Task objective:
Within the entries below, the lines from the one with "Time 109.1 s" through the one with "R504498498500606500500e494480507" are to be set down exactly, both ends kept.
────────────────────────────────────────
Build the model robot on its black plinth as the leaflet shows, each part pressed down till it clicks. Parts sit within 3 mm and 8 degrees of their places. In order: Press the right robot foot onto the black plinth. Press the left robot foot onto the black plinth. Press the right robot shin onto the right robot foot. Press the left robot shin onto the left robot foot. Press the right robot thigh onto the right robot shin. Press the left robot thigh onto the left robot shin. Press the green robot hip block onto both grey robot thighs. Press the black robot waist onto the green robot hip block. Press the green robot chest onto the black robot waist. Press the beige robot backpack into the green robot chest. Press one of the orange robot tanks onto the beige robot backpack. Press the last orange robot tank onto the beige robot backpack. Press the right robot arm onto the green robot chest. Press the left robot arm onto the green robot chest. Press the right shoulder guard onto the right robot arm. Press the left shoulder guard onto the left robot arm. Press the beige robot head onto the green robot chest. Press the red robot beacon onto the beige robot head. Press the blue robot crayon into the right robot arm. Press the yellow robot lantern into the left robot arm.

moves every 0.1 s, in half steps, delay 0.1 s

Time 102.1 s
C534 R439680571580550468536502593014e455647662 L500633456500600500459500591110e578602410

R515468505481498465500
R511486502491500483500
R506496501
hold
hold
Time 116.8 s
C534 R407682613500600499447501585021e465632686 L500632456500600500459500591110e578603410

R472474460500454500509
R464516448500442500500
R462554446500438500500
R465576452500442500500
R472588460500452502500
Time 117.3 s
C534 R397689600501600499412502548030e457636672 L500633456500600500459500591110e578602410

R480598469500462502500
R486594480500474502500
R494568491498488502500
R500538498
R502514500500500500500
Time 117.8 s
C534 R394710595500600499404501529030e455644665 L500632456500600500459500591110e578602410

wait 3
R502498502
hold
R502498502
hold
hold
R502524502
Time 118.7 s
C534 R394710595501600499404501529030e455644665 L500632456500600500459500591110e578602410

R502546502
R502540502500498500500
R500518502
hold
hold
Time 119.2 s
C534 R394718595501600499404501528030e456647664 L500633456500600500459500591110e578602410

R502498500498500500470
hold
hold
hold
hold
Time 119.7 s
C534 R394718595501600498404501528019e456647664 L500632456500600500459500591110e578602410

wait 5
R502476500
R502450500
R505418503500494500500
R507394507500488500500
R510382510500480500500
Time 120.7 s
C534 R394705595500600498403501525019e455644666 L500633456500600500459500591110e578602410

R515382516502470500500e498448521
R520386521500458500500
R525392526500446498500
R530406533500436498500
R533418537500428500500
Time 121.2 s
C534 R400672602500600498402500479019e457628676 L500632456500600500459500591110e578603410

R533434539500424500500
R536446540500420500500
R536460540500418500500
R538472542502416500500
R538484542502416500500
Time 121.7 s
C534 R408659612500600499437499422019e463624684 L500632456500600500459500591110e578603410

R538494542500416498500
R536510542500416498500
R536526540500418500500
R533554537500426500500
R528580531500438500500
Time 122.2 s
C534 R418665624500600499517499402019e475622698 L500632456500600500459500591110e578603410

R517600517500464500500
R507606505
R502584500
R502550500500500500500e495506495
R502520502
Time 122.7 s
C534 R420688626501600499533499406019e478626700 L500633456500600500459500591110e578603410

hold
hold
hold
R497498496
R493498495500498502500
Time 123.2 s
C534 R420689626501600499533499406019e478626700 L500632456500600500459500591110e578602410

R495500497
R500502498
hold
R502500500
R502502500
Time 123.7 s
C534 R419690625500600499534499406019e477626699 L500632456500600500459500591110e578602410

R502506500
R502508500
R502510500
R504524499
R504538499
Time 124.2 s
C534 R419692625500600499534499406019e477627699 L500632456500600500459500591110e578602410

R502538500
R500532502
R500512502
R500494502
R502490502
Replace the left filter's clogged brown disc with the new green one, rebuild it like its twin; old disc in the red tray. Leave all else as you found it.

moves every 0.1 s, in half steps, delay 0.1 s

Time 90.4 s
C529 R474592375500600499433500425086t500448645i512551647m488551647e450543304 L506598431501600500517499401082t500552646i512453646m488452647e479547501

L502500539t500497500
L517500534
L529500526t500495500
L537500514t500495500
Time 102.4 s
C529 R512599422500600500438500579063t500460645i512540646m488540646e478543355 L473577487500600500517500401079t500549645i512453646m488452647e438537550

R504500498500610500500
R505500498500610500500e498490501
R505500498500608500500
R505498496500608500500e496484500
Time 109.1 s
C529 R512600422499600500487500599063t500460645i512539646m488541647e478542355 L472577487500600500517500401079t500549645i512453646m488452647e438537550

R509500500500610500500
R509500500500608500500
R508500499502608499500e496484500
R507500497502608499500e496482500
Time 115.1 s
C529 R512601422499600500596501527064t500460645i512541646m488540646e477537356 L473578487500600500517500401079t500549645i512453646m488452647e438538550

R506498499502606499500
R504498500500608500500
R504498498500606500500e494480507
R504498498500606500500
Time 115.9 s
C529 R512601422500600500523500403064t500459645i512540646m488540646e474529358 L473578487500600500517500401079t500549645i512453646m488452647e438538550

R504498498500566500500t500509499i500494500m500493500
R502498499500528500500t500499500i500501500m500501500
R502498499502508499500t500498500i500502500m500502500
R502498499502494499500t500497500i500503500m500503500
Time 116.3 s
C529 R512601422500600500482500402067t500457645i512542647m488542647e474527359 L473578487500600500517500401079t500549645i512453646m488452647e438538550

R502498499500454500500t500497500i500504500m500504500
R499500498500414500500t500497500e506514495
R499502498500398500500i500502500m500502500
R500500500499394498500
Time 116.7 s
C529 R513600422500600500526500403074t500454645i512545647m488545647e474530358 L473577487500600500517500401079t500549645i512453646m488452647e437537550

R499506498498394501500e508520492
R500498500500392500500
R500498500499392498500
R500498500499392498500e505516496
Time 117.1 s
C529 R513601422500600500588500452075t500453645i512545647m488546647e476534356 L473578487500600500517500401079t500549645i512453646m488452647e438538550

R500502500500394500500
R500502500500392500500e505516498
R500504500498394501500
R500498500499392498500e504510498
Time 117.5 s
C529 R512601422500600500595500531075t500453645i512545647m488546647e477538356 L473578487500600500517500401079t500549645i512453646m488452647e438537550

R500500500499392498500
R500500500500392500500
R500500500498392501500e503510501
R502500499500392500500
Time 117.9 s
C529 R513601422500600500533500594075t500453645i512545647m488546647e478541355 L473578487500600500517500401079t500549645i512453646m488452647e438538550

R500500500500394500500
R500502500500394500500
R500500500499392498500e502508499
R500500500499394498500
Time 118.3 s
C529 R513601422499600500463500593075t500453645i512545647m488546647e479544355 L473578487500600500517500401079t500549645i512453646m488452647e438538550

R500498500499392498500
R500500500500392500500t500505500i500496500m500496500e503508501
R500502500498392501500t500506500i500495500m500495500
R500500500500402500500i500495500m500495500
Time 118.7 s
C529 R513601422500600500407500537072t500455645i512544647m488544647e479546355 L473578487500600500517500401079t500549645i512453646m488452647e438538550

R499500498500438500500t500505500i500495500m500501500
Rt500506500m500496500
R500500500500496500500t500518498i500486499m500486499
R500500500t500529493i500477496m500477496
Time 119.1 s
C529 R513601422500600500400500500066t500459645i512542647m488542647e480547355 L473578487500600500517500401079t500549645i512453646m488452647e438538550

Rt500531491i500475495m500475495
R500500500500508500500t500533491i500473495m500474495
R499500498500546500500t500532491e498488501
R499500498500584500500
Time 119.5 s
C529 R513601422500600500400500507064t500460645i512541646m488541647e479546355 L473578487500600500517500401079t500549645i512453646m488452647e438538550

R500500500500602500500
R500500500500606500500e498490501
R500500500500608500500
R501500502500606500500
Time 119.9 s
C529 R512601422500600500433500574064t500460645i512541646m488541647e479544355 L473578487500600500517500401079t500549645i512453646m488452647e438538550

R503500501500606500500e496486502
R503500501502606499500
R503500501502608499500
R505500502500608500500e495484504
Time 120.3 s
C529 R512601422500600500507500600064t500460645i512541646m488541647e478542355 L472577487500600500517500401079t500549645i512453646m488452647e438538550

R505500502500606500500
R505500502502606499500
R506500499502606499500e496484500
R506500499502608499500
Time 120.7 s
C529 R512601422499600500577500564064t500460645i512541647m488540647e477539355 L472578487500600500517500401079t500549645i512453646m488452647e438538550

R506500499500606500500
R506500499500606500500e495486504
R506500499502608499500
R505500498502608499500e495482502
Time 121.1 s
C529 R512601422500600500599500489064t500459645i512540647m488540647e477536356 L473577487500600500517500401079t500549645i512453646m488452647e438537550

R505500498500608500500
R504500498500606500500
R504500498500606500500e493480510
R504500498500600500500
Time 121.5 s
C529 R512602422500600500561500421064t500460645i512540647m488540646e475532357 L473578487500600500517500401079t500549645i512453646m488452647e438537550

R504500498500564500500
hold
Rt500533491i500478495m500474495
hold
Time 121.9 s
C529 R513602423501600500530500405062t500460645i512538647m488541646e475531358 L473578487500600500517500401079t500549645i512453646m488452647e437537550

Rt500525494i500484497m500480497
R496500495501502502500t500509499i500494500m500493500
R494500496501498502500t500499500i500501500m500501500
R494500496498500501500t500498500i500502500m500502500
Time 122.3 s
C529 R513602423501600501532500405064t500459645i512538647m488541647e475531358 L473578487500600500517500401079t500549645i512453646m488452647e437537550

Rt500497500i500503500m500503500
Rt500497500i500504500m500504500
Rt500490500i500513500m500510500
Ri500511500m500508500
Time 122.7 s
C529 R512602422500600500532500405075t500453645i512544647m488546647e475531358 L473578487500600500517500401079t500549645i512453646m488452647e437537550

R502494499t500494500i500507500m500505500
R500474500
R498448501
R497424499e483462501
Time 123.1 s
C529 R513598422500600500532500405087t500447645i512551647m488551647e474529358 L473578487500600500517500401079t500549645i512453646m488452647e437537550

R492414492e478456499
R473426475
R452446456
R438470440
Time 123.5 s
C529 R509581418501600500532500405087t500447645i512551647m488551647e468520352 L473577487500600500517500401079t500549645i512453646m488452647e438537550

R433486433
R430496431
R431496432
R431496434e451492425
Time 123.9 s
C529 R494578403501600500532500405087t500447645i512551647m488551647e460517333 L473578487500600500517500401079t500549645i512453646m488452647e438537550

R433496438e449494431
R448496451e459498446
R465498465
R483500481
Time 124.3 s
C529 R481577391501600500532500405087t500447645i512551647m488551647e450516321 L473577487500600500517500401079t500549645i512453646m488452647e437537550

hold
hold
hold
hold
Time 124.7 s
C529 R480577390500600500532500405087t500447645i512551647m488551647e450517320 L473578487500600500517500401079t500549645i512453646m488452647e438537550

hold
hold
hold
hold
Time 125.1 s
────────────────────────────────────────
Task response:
Time 109.1 s
C529 R512600422499600500487500599063t500460645i512539646m488541647e478542355 L472577487500600500517500401079t500549645i512453646m488452647e438537550

R509500500500610500500
R509500500500608500500
R508500499502608499500e496484500
R507500497502608499500e496482500
Time 115.1 s
C529 R512601422499600500596501527064t500460645i512541646m488540646e477537356 L473578487500600500517500401079t500549645i512453646m488452647e438538550

R506498499502606499500
R504498500500608500500
R504498498500606500500e494480507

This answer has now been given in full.